On nous demande de choisir les arguments de vente les moins mauvais, sinon on passe la soirée à flinguer le produit.

Le temps passe.

Des études, toujours les mêmes, sortent régulièrement, montrant l’intérêt de R dans la réduction de la masse abdominale.
Puis viennent les articles, signés d’experts, qui nous rappellent chaque semaine la gravité d’avoir de la graisse abdominale pour le système cardio-vasculaire.
On le sait depuis longtemps (la fameuse obésité androïde), mais actuellement, on le clame sur tous les toits.
Au début, ces articles ne mentionnaient pas R, puis depuis la publication des résultats des études initiales, on le mentionne.
Stade supérieure, R fait la une du « Monde.fr », et peut-être du « Monde » tout court : « la molécule qui fait maigrir ».
Bien évidemment, le laboratoire fait la vierge effarouchée, comment peut-on dire cela ? Nous refusons de communiquer sur la perte de poids, notre produit et novateur dans la lutte contre les facteurs de risque cardio-vasculaires…
Bref, deux langages, un pour les professionnels de santé, et un autre pour le grand public : le plus en plus fréquent « Parlez-en à votre médecin ».
La communication directe, au dessus de la tête du médecin (comme aux EU) a l’immense intérêt de faire prescrire des pilules à des patients, donc dans l’immense majorité des cas, totalement ignorants d’un domaine très complexe (indication/contre-indication, balance risque-bénéfice, études statistiques, biais…).
Ce marketing se développe de façon exponentielle (Cf. « Pilule sur ordonnance : l'industrie s'essaye au marketing grand public » dans « Le Monde » du 20 Mars 2005), et est à mon avis extrêmement dangereux.
Bientôt, le patient, « sensibilisé » par tel ou tel labo va demander tel ou tel produit à son médecin. Deux solutions : le praticien cède, et le labo a gagné (mais le patient ?), ou le praticien résiste, et adieu l’effet placebo « positif » dont parlait DW Winnicott (« Le médecin se prescrit en prescrivant un traitement »), le patient n’adhérera jamais à un traitement qu’il n’aura pas initialement choisi.
L’information impartiale, c’est bien, mais la « sensibilisation » avec le numéro vert du labo, cela me semble dangereux.
Les gens n’ont pas fini de jouer aux apprentis sorciers.

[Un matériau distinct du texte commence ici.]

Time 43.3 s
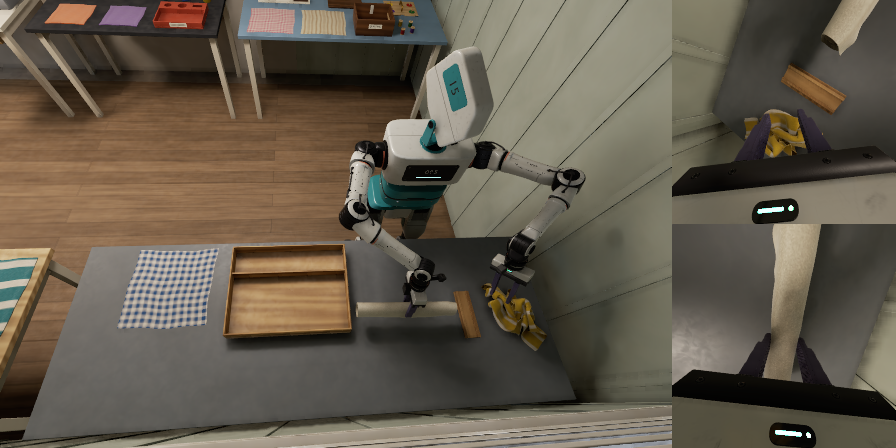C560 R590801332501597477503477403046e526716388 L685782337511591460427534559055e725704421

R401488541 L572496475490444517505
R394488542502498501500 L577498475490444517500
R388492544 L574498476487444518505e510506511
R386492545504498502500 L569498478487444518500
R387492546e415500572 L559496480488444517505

Comment va se poursuivre la carrière de R ?
Probablement bien, il va obtenir son AMM, sûrement avec des réserves (genre ASMR III ou IV), mais qu’importe, personne ne les lit.
Les médecins, gavés de publicité, et poussés par leurs patients vont le prescrire « larga manu ».
Donc énormes gains, sauf si on découvre un effet secondaire « fâcheux » à moyen et long terme (comme l’Isoméride® le Staltor®, les coxibs plus récemment).
Alors, on sera bien en peine de retrouver les « leaders » d‘opinion qui nous ont si bien « sensibilisé ».